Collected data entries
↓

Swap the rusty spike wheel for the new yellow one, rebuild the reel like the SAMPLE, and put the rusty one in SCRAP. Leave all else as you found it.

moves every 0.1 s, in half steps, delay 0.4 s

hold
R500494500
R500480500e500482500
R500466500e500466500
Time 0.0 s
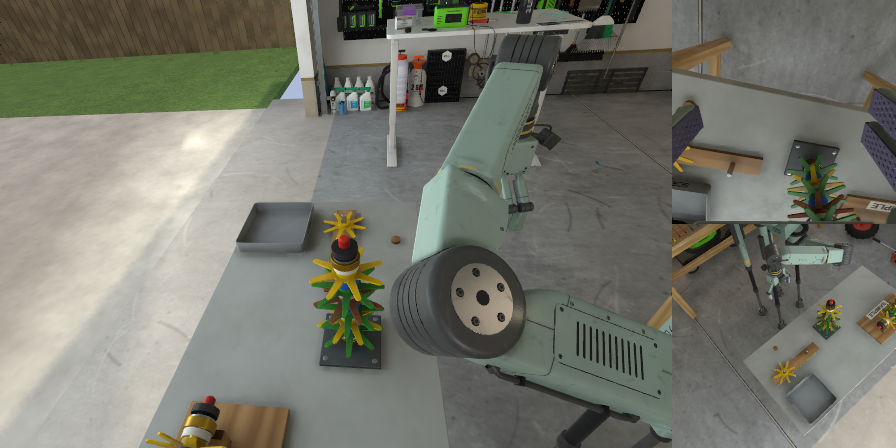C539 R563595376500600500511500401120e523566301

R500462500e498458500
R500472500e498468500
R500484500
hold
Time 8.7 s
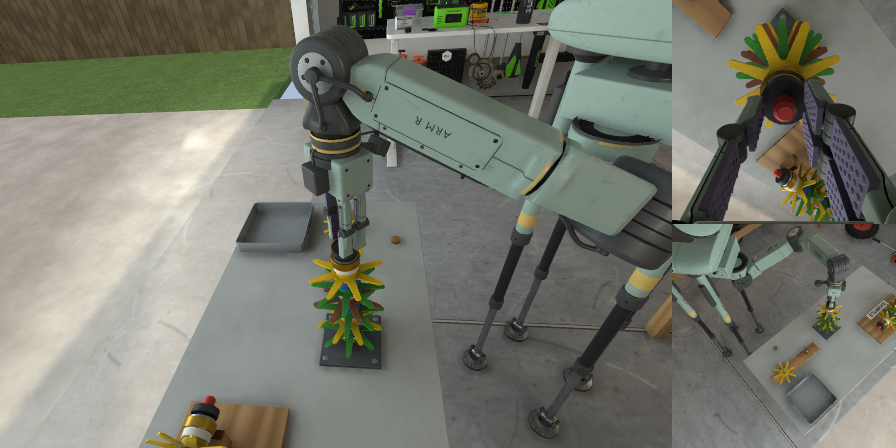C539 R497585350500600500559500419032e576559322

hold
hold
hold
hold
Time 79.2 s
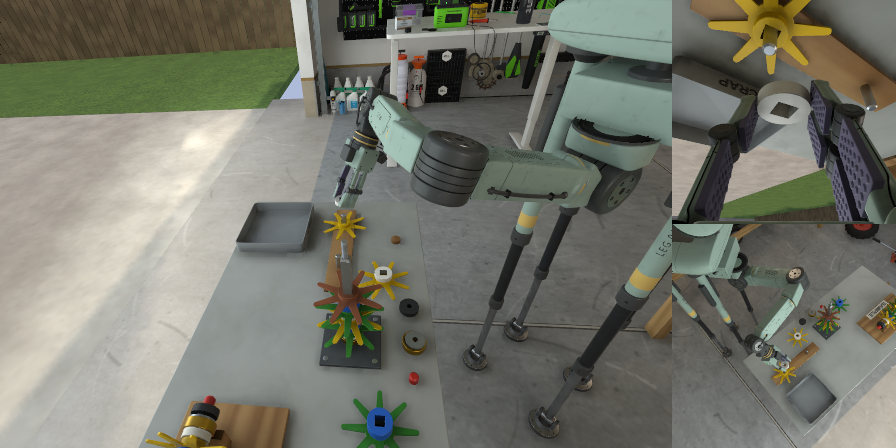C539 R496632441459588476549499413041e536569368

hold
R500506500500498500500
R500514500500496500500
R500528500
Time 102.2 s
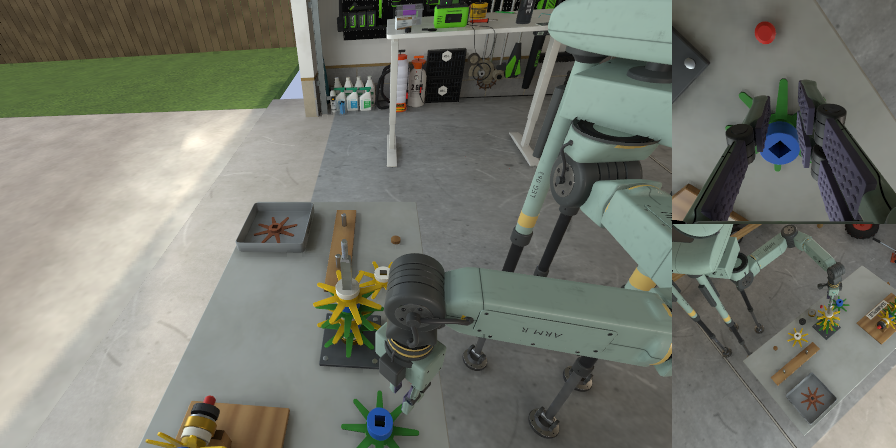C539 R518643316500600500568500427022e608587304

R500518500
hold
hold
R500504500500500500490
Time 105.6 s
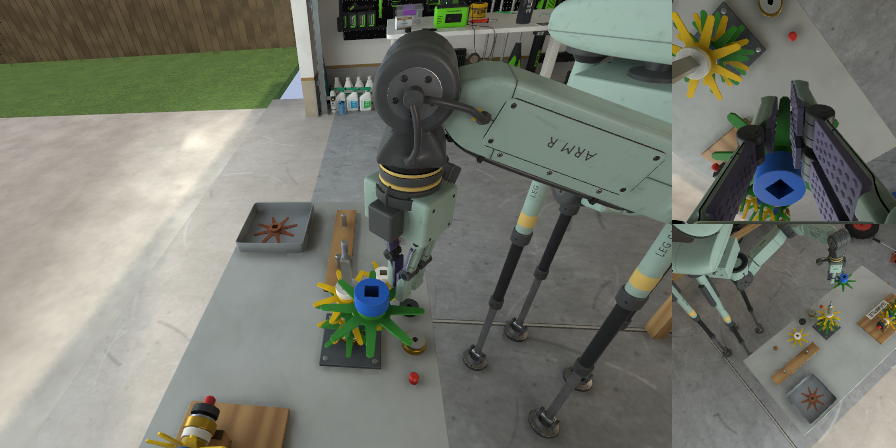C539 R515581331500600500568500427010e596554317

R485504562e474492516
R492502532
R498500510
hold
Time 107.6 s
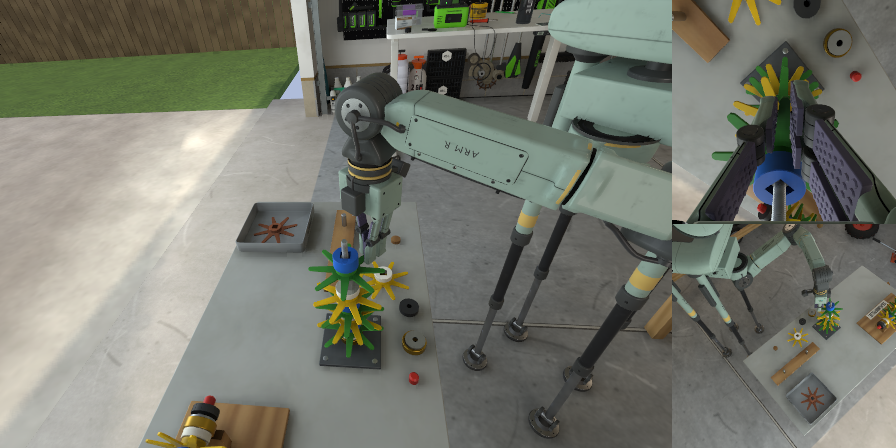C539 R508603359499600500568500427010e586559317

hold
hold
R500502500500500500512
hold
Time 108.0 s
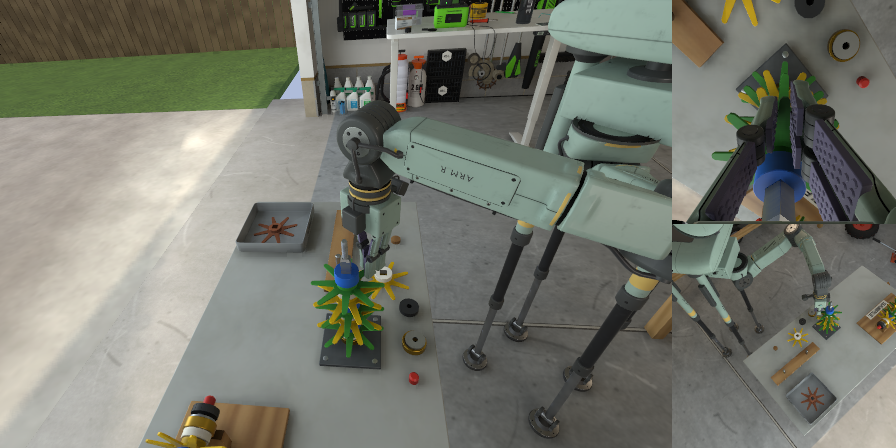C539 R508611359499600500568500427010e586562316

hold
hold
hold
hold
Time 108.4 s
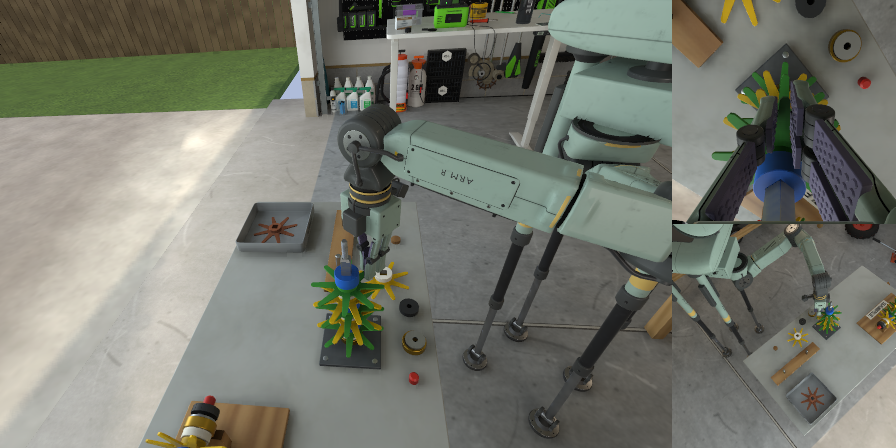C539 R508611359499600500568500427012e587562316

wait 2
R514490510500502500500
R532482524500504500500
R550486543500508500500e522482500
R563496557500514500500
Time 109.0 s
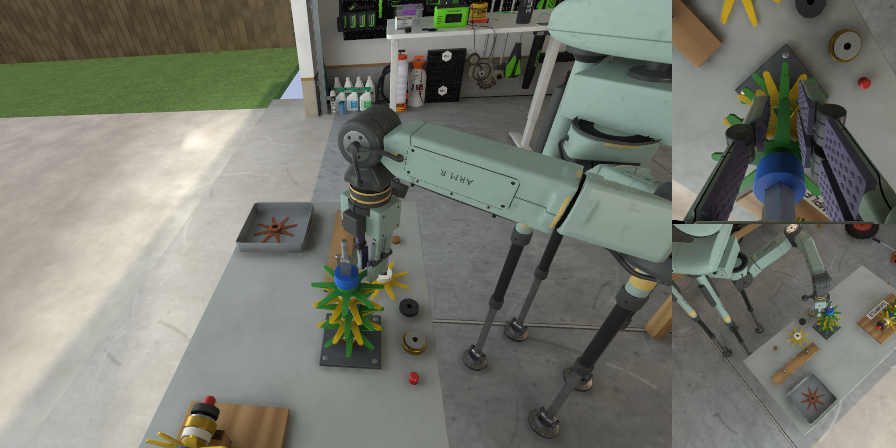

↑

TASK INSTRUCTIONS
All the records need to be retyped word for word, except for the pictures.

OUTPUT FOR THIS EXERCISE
Swap the rusty spike wheel for the new yellow one, rebuild the reel like the SAMPLE, and put the rusty one in SCRAP. Leave all else as you found it.

moves every 0.1 s, in half steps, delay 0.4 s

hold
R500494500
R500480500e500482500
R500466500e500466500
Time 0.0 s
C539 R563595376500600500511500401120e523566301

R500462500e498458500
R500472500e498468500
R500484500
hold
Time 8.7 s
C539 R497585350500600500559500419032e576559322

hold
hold
hold
hold
Time 79.2 s
C539 R496632441459588476549499413041e536569368

hold
R500506500500498500500
R500514500500496500500
R500528500
Time 102.2 s
C539 R518643316500600500568500427022e608587304

R500518500
hold
hold
R500504500500500500490
Time 105.6 s
C539 R515581331500600500568500427010e596554317

R485504562e474492516
R492502532
R498500510
hold
Time 107.6 s
C539 R508603359499600500568500427010e586559317

hold
hold
R500502500500500500512
hold
Time 108.0 s
C539 R508611359499600500568500427010e586562316

hold
hold
hold
hold
Time 108.4 s
C539 R508611359499600500568500427012e587562316

wait 2
R514490510500502500500
R532482524500504500500
R550486543500508500500e522482500
R563496557500514500500
Time 109.0 s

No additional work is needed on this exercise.